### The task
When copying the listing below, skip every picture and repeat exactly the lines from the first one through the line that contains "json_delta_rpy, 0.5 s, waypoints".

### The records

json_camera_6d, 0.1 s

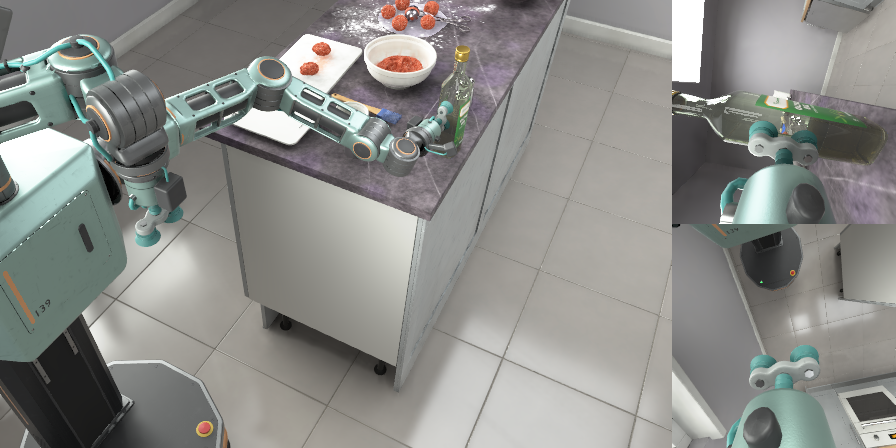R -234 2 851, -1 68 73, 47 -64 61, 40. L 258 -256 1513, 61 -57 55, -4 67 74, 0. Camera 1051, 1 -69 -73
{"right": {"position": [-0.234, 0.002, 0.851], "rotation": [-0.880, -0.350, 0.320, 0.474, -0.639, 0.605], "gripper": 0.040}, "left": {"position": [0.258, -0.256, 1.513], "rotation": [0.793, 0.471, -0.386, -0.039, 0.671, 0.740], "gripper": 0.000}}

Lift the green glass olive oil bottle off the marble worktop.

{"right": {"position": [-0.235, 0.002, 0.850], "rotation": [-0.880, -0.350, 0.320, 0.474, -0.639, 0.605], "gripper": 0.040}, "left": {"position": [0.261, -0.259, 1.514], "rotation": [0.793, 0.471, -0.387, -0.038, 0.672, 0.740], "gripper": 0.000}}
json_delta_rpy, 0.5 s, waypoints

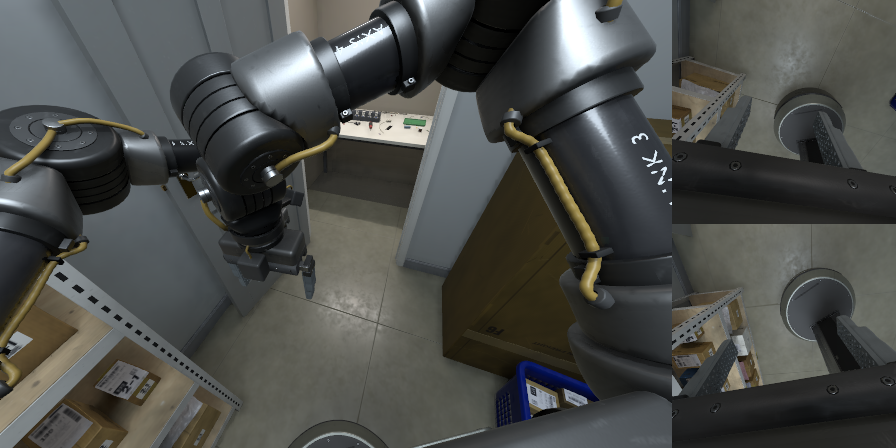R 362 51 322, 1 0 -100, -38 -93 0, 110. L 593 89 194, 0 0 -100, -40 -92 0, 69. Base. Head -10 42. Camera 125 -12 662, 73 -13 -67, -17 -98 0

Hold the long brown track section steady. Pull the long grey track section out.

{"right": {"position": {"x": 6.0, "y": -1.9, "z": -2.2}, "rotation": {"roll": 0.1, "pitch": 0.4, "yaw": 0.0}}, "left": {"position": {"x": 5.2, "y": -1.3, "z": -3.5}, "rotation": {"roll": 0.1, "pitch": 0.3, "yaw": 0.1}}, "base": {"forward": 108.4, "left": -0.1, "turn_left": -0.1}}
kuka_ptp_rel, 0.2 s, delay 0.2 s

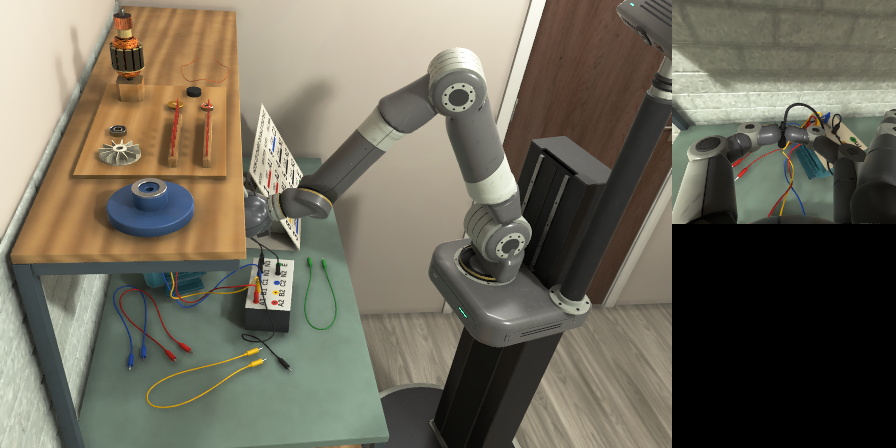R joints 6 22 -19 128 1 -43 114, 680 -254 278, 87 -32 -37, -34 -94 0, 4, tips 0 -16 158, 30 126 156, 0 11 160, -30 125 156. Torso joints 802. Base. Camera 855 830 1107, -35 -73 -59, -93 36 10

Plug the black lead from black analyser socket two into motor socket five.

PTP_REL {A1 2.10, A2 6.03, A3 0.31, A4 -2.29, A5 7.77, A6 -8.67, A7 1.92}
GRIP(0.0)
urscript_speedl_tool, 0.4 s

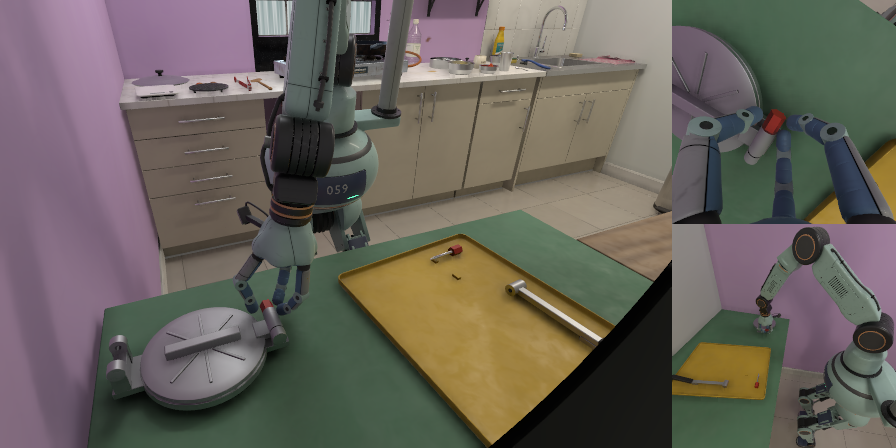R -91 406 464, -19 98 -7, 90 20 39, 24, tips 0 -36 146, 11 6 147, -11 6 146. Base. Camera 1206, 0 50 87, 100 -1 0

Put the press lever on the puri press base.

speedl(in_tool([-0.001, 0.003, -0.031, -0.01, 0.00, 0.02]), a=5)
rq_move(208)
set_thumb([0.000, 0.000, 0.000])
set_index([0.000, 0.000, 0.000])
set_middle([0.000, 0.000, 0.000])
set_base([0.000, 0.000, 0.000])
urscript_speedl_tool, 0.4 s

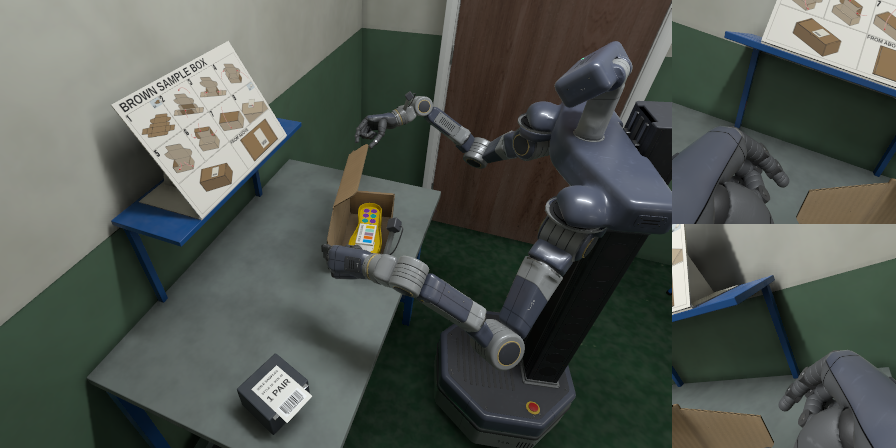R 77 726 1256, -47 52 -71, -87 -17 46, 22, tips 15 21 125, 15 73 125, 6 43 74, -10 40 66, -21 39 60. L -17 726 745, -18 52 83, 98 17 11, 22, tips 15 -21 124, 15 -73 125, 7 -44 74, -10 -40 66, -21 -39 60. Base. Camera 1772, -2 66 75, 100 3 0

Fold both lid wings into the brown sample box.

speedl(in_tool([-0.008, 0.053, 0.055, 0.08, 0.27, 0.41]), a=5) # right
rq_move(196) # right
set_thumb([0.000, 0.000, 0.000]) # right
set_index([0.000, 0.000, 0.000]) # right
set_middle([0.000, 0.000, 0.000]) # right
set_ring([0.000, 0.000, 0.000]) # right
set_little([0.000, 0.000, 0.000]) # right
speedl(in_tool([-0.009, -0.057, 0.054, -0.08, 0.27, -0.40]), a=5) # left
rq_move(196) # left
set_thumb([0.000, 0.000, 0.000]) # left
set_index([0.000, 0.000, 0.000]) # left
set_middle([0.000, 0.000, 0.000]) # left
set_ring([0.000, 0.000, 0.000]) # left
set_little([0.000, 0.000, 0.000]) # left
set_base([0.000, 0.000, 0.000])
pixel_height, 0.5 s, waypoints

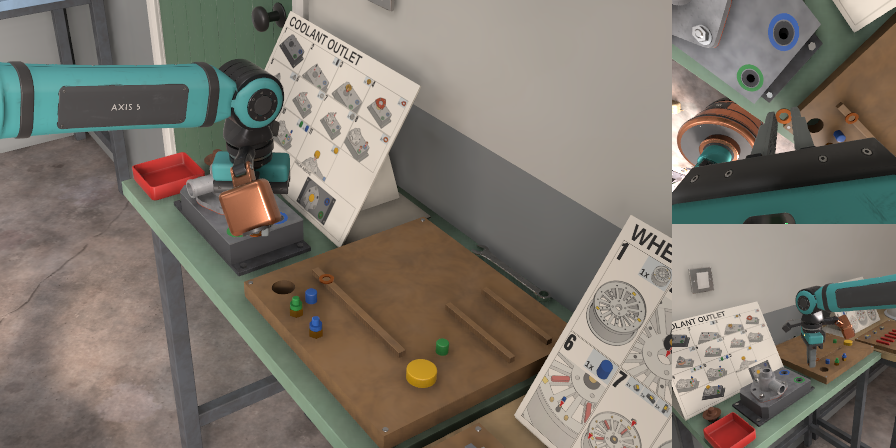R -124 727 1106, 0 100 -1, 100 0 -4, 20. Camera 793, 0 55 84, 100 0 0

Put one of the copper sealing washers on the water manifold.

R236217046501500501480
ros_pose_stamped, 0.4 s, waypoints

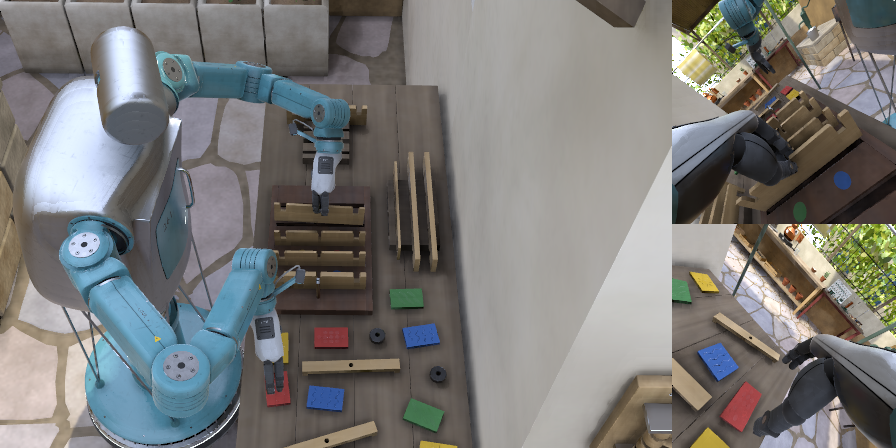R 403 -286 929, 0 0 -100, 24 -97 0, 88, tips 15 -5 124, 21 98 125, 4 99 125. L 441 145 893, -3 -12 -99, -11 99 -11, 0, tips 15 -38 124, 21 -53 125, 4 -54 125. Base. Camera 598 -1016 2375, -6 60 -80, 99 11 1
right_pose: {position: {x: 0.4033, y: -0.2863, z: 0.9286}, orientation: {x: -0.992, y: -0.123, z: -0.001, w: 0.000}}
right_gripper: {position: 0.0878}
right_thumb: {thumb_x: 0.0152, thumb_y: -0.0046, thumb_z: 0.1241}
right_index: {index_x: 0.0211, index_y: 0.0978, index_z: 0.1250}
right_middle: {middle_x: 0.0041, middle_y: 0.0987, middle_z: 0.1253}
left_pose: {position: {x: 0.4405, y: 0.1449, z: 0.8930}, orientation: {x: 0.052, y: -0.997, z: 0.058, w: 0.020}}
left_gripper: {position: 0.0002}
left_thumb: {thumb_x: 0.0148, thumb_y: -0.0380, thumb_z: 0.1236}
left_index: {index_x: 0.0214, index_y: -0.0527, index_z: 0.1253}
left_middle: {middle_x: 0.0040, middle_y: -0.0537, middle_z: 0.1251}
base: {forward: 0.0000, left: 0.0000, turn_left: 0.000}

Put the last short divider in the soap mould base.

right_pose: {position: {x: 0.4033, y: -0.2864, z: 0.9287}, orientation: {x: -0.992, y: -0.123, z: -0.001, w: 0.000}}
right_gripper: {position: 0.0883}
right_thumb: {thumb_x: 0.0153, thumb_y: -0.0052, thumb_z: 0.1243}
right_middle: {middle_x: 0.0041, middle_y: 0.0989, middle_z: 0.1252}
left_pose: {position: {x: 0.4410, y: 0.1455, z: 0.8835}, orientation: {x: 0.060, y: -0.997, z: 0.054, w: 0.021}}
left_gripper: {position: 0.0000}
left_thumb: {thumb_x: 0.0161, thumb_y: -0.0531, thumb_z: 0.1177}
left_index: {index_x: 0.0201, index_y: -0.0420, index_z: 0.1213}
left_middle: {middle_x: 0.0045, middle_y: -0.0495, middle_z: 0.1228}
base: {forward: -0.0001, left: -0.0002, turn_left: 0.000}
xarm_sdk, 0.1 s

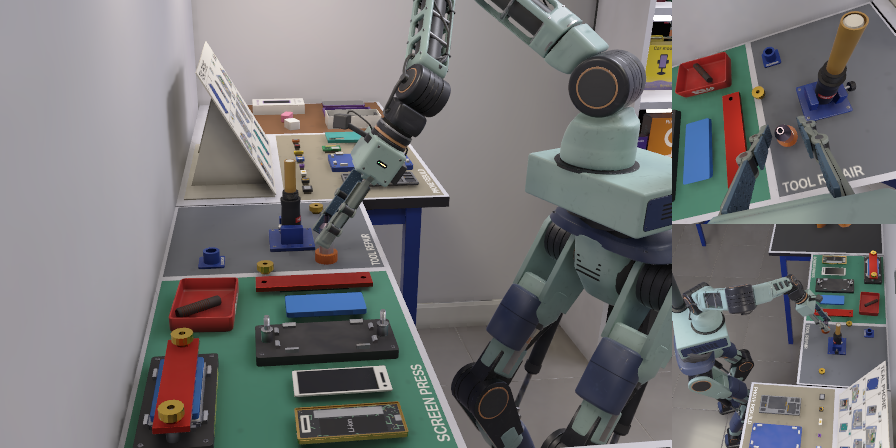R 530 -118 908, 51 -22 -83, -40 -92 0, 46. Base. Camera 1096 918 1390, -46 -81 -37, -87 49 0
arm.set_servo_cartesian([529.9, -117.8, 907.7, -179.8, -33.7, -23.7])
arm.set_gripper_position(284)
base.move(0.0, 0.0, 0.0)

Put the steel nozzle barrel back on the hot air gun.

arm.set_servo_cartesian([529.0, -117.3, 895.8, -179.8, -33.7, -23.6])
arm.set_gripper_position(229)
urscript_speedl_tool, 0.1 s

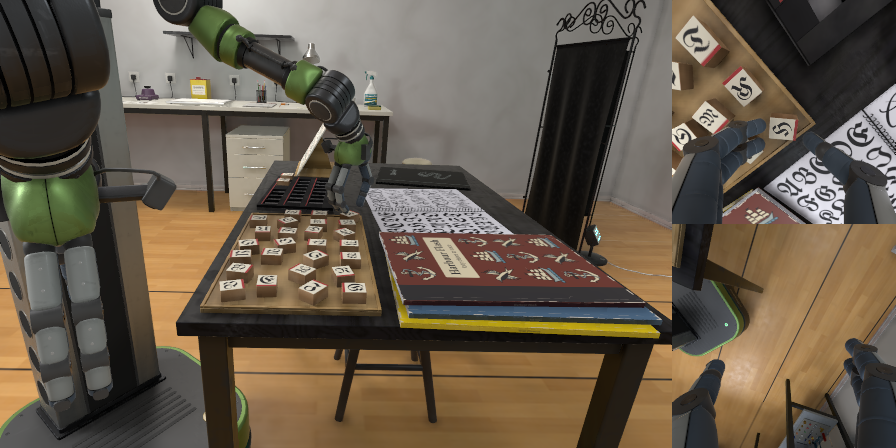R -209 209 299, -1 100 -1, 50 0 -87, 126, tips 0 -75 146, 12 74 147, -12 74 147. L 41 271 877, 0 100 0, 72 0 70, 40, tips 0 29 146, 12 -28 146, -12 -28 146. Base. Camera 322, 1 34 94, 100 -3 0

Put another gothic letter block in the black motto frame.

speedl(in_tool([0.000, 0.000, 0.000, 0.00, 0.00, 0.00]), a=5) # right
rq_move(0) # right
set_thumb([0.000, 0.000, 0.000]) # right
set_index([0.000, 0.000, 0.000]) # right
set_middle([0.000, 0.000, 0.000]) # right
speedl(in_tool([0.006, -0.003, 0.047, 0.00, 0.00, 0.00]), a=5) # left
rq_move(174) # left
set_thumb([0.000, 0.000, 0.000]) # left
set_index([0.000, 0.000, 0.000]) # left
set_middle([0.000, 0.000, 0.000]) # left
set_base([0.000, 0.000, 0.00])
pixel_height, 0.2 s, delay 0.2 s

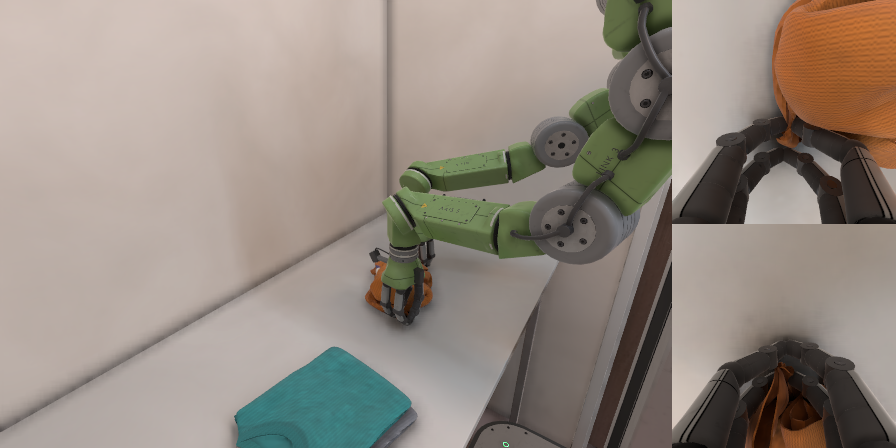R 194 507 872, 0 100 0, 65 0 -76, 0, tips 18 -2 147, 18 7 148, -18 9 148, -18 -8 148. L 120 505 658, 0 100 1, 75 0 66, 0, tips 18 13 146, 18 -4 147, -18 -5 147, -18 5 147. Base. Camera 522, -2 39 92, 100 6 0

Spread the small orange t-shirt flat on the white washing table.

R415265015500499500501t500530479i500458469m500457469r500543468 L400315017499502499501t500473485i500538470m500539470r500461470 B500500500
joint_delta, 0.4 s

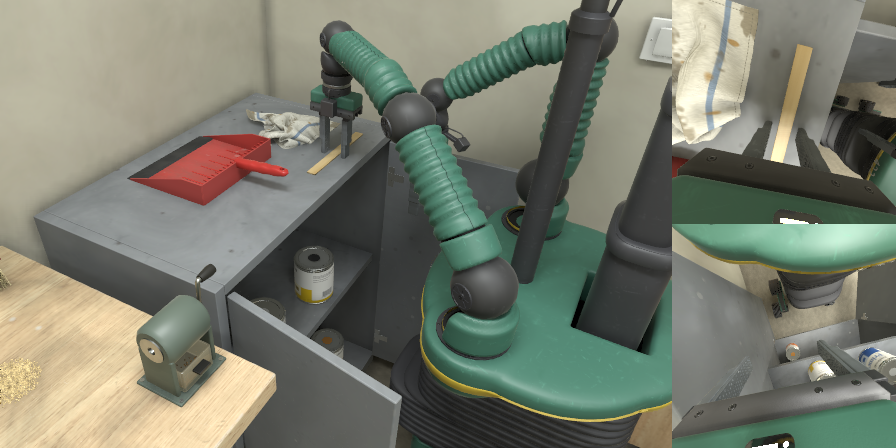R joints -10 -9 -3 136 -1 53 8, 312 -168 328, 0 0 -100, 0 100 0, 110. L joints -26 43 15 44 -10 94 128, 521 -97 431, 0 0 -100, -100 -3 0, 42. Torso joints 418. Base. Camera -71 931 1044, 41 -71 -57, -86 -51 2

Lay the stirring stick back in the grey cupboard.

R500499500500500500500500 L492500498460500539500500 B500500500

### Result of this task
json_camera_6d, 0.1 s

R -234 2 851, -1 68 73, 47 -64 61, 40. L 258 -256 1513, 61 -57 55, -4 67 74, 0. Camera 1051, 1 -69 -73
{"right": {"position": [-0.234, 0.002, 0.851], "rotation": [-0.880, -0.350, 0.320, 0.474, -0.639, 0.605], "gripper": 0.040}, "left": {"position": [0.258, -0.256, 1.513], "rotation": [0.793, 0.471, -0.386, -0.039, 0.671, 0.740], "gripper": 0.000}}

Lift the green glass olive oil bottle off the marble worktop.

{"right": {"position": [-0.235, 0.002, 0.850], "rotation": [-0.880, -0.350, 0.320, 0.474, -0.639, 0.605], "gripper": 0.040}, "left": {"position": [0.261, -0.259, 1.514], "rotation": [0.793, 0.471, -0.387, -0.038, 0.672, 0.740], "gripper": 0.000}}
json_delta_rpy, 0.5 s, waypoints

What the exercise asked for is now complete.